July 7 (Bloomberg) -- Bank of America Corp. sold $2.5 billion of bonds as it nears a settlement on state and federal claims over faulty foreclosures that’s increasing investor confidence in credit of the biggest U.S. bank.
The transaction included $2 billion of 3.75 percent, five-year notes that yield 205 basis points more than similar-maturity Treasuries and $500 million of three-year, floating-rate securities that pay 155 basis points more than the three-month London interbank offered rate, according to data compiled by Bloomberg.
The cost to protect the debt of Charlotte, North Carolina-based Bank of America from losses decreased today as the lender, JPMorgan Chase & Co., Citigroup Inc. and two other firms are in advanced talks that may result in a settlement, which may exceed $20 billion, according to two people briefed on the matter who declined to be identified because the talks are private.
Credit-default swaps on Bank of America fell 4.5 basis points to 154 basis points as of 10:10 a.m. in New York, according to data provider CMA, which is owned by CME Group Inc. and compiles prices quoted by dealers in the privately negotiated market.

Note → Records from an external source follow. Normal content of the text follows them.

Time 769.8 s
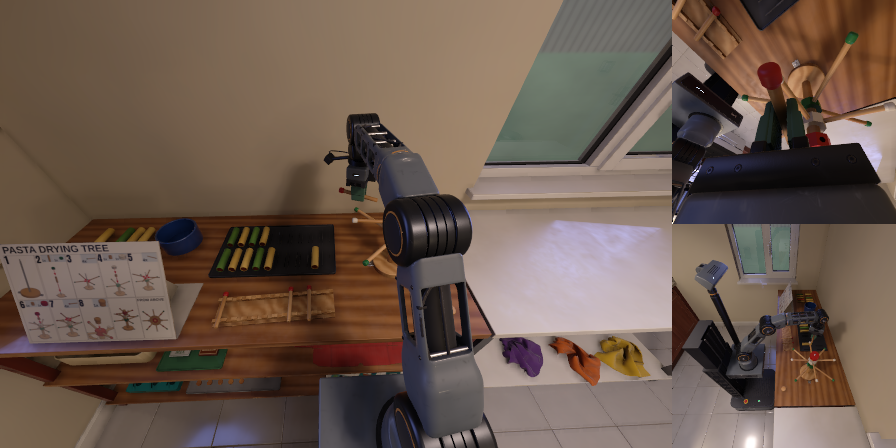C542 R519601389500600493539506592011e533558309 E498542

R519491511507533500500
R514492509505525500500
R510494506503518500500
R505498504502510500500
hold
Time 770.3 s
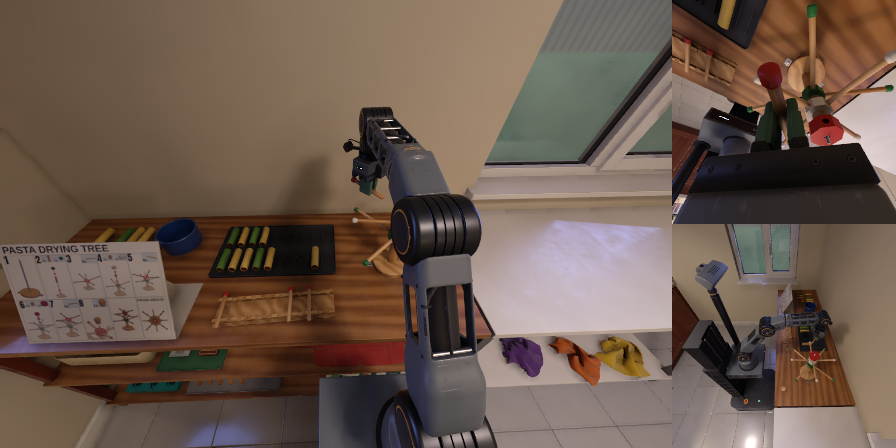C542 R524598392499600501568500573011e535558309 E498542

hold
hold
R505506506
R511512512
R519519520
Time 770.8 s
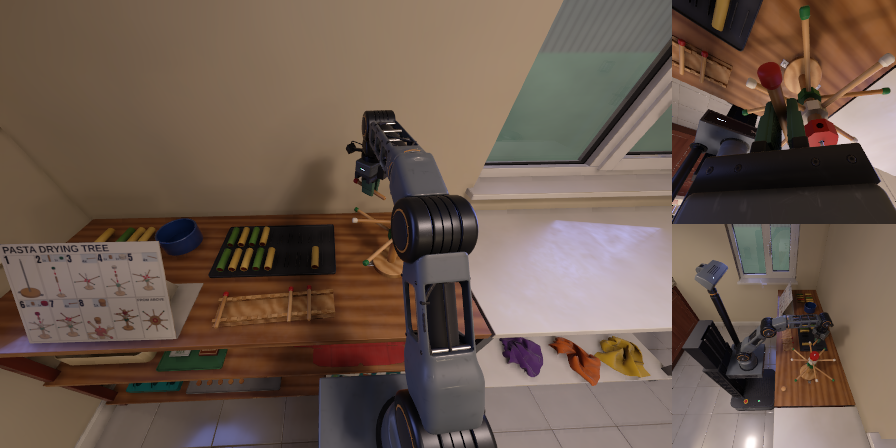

The contracts have dropped 27 basis points since June 27, the day before the lender agreed to pay $8.5 billion to resolve claims over sour mortgages made my investors including BlackRock Inc. Spreads on Bank of America’s bonds have narrowed 9 basis points over that span, according to Bank of America Merrill Lynch index data.
Credit-default swaps pay the buyer face value if a borrower fails to meet its obligations, less the value of the defaulted debt. A basis point equals $1,000 annually on a contract protecting $10 million of debt.
In March, in its last offering of five-year, fixed-rate notes, Bank of America issued $1.5 billion of 3.625 percent debt that paid 172 basis points, or 1.72 percentage points, more than similar-maturity Treasuries, according to data compiled by Bloomberg.
The notes traded yesterday at 100.7 cents on the dollar to yield 3.45 percent, or 181 basis points more than similar-maturity Treasuries, according to Trace, the bond price reporting system of the Financial Industry Regulatory Authority.